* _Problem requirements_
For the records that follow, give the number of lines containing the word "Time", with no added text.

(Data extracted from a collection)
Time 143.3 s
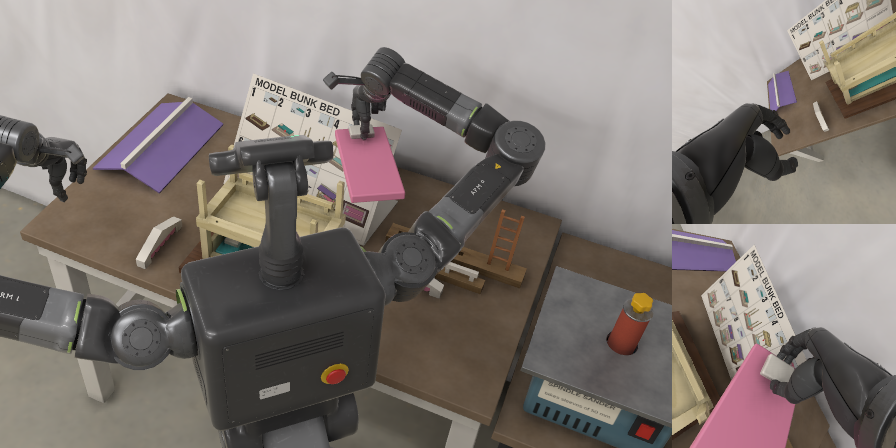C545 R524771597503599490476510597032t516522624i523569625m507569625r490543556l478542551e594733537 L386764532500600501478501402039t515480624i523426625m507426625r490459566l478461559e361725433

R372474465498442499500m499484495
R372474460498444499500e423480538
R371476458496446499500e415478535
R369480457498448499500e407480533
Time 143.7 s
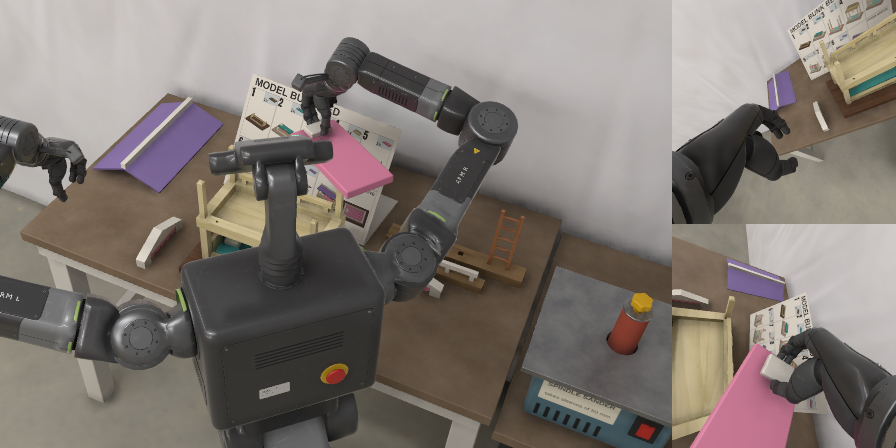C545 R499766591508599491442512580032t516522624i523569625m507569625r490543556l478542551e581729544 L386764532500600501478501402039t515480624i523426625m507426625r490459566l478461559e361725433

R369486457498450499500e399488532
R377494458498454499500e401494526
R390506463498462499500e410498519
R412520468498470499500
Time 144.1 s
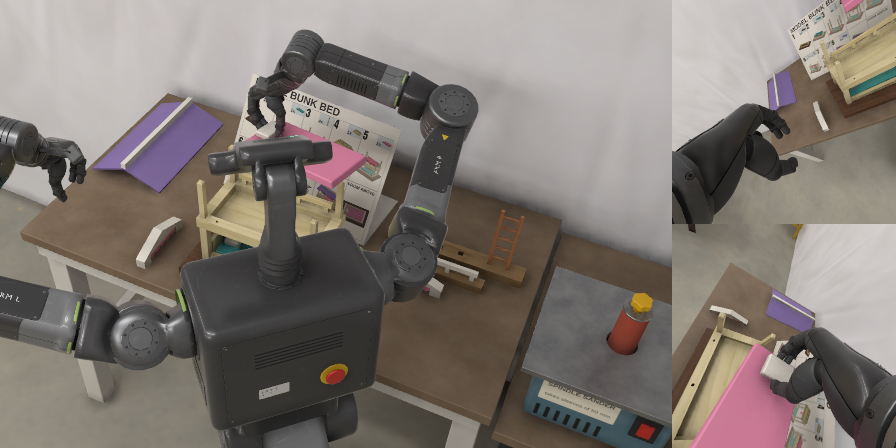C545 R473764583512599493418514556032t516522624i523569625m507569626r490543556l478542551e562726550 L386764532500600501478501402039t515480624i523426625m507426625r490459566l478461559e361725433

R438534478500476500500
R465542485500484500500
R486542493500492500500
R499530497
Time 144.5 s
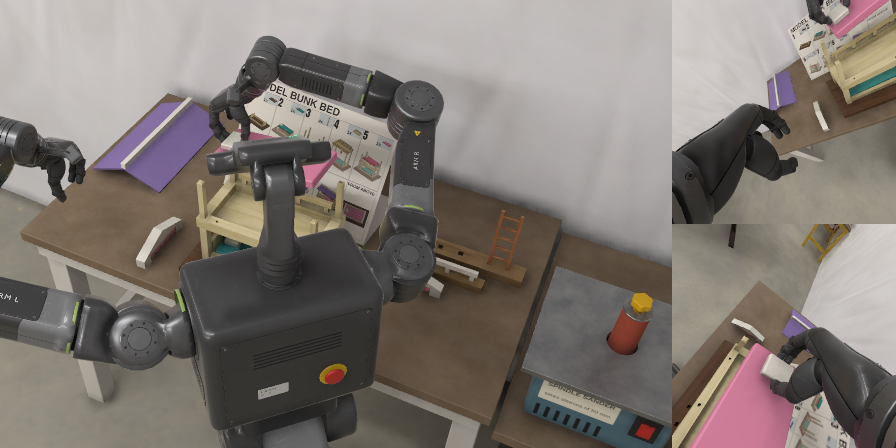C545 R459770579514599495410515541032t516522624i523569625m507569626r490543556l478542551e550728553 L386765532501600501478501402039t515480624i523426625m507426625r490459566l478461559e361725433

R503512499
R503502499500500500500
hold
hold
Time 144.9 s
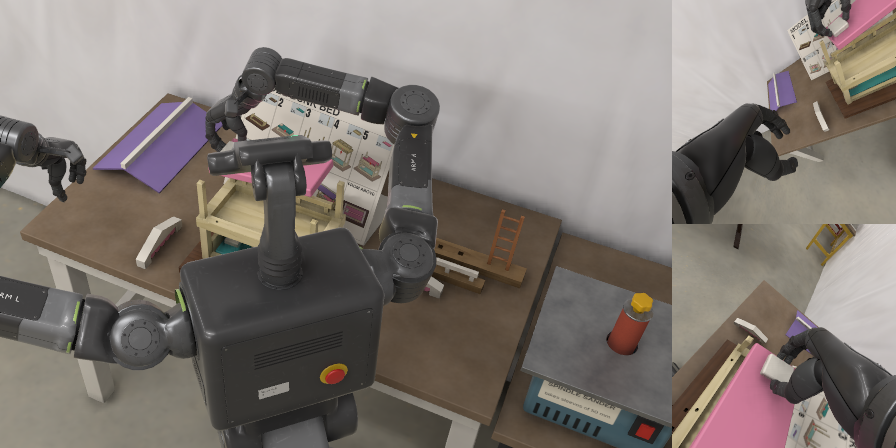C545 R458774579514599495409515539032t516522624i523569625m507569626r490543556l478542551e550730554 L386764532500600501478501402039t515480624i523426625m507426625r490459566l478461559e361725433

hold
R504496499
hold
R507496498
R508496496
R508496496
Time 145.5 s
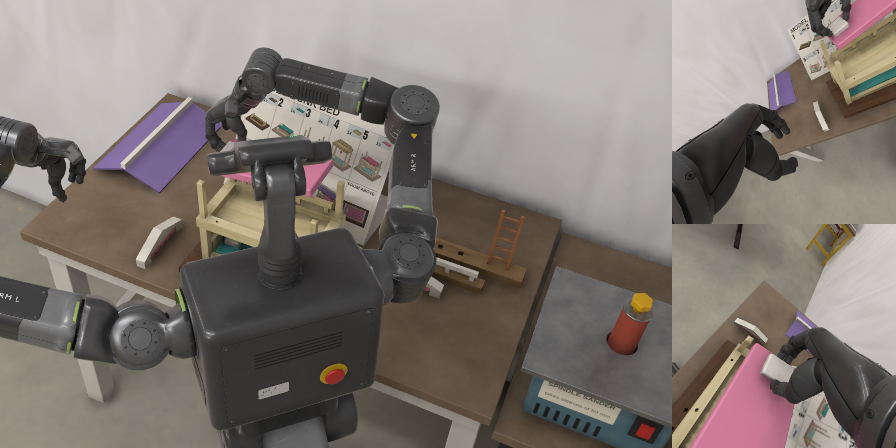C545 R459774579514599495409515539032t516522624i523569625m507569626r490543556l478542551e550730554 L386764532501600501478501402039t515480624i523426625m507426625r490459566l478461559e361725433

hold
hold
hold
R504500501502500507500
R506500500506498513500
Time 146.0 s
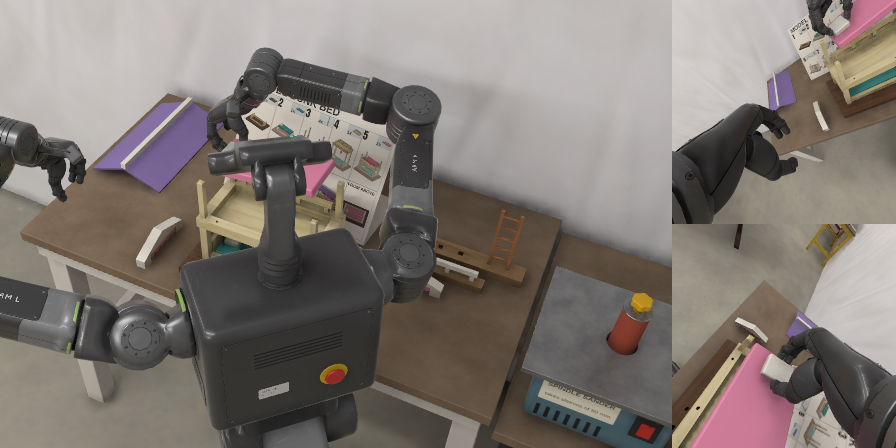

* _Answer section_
7